Probability Meaning and Approaches of Probability Theory
In our day to day life the “probability” or “chance” is very commonly used term. Sometimes, we use to say “Probably it may rain tomorrow”, “Probably Mr. X may come for taking his class today”, “Probably you are right”. All these terms, possibility and probability convey the same meaning. But in statistics probability has certain special connotation unlike in Layman’s view.
The theory of probability has been developed in 17th century. It has got its origin from games, tossing coins, throwing a dice, drawing a card from a pack. In 1954 Antoine Gornband had taken an initiation and an interest for this area.
After him many authors in statistics had tried to remodel the idea given by the former. The “probability” has become one of the basic tools of statistics. Sometimes statistical analysis becomes paralyzed without the theorem of probability. “Probability of a given event is defined as the expected frequency of occurrence of the event among events of a like sort.” (Garrett)
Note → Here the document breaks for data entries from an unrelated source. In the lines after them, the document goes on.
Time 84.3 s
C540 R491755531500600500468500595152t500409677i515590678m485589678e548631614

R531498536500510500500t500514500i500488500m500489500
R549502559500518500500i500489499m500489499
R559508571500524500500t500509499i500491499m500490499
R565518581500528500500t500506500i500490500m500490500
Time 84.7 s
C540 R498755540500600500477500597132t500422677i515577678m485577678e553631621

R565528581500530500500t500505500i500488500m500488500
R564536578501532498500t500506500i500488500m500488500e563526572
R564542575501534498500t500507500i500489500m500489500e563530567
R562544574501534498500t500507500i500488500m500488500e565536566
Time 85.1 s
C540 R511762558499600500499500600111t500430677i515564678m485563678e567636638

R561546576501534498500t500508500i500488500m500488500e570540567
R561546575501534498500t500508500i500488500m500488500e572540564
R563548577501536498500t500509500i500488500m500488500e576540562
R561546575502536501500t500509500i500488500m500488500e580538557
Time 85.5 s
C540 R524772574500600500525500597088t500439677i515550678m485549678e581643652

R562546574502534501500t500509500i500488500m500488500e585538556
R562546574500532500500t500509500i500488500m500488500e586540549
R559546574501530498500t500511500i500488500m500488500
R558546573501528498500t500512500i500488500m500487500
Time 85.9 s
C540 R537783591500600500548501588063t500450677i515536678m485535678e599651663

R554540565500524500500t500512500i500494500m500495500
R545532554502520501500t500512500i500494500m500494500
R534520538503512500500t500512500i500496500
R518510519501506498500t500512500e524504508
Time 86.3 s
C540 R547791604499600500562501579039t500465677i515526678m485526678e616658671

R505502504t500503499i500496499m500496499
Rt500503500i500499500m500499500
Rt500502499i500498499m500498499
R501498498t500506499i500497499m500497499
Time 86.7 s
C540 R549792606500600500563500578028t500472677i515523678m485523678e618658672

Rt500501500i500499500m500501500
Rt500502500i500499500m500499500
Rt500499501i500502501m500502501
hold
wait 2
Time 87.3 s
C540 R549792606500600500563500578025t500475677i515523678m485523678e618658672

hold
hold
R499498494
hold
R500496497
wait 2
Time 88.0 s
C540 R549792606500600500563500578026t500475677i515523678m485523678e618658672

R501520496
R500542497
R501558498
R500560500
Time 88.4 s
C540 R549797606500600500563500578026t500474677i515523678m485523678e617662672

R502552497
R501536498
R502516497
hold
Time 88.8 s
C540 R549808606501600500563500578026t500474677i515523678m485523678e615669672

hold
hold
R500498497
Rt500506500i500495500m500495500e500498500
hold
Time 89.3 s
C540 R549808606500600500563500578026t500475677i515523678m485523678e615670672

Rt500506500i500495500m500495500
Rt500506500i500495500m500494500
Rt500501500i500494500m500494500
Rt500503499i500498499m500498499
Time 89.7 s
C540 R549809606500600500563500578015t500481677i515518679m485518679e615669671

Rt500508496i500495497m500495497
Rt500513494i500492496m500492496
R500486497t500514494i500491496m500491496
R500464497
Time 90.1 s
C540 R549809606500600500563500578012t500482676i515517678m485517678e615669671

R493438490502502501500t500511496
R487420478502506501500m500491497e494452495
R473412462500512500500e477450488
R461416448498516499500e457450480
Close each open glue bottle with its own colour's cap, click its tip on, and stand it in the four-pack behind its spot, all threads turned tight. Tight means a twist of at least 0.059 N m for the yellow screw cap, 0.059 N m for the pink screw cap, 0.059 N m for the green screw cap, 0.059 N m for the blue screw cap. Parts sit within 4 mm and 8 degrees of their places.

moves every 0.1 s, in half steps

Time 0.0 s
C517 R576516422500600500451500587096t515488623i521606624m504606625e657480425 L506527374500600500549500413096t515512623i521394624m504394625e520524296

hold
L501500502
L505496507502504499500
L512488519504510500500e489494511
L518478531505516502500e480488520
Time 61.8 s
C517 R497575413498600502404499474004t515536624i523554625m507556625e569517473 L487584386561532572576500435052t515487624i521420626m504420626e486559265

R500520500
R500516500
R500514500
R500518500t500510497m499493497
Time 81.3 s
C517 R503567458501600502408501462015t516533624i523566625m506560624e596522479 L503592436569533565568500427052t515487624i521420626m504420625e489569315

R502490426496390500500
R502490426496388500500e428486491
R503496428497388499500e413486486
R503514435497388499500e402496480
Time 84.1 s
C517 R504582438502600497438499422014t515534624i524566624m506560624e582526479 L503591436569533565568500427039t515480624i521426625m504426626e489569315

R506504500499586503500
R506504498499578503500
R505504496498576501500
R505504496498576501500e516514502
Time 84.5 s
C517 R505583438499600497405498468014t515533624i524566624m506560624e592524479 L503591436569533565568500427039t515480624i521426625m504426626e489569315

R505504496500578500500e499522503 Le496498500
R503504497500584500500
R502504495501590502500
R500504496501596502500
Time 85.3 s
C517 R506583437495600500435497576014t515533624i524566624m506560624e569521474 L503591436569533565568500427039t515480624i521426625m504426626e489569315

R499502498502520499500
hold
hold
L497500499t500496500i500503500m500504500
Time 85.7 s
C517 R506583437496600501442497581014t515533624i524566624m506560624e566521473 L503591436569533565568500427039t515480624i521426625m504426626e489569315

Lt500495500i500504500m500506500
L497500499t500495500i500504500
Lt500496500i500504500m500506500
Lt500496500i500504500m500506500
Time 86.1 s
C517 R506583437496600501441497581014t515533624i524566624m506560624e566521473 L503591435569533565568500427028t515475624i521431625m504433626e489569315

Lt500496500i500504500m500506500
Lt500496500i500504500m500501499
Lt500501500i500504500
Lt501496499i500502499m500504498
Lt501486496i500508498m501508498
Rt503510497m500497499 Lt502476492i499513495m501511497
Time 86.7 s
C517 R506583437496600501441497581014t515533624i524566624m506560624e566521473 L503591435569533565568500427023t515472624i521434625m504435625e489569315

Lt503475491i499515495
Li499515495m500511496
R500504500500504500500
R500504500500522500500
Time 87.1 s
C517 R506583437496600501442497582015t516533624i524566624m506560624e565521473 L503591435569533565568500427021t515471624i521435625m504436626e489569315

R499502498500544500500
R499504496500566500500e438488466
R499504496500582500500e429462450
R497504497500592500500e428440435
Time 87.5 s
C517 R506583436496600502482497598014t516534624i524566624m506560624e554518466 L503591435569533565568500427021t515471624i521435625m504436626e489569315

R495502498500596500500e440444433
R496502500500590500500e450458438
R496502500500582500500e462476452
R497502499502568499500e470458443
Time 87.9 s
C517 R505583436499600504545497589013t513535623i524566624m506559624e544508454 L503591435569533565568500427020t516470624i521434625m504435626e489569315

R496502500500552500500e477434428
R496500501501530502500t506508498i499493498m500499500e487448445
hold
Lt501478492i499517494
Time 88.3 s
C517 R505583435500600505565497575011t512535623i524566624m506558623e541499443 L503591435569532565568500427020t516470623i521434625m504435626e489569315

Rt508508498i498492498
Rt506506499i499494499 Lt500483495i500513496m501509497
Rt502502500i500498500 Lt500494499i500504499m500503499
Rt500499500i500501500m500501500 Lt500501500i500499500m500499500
The probability theory provides a means of getting an idea of the likelihood of occurrence of different events resulting from a random experiment in terms of quantitative measures ranging between zero and one. The probability is zero for an impossible event and one for an event which is certain to occur.
Approaches of Probability Theory
- Classical Probability
The classical approach to probability is one of the oldest and simplest school of thought. It has been originated in 18th century which explains probability concerning games of chances such as throwing coin, dice, drawing cards etc.
The definition of probability has been given by a French mathematician named “Laplace”. According to him probability is the ratio of the number of favourable cases among the number of equally likely cases.
Or in other words, the ratio suggested by classical approach is:
Pr. = Number of favourable cases/Number of equally likely cases
For example, if a coin is tossed, and if it is asked what is the probability of the occurrence of the head, then the number of the favourable case = 1, the number of the equally likely cases = 2.
Pr. of head = 1/2
Symbolically it can be expressed as:
P = Pr. (A) = a/n, q = Pr. (B) or (not A) = b/n
1 – a/n = b/n = (or) a + b = 1 and also p + q = 1
p = 1 – q, and q = 1 – p and if a + b = 1 then so also a/n + b/n = 1
In this approach the probability varies from 0 to 1. When probability is zero it denotes that it is impossible to occur.
If probability is 1 then there is certainty for occurrence, i.e. the event is bound to occur.
Example:
From a bag containing 20 black and 25 white balls, a ball is drawn randomly. What is the probability that it is black.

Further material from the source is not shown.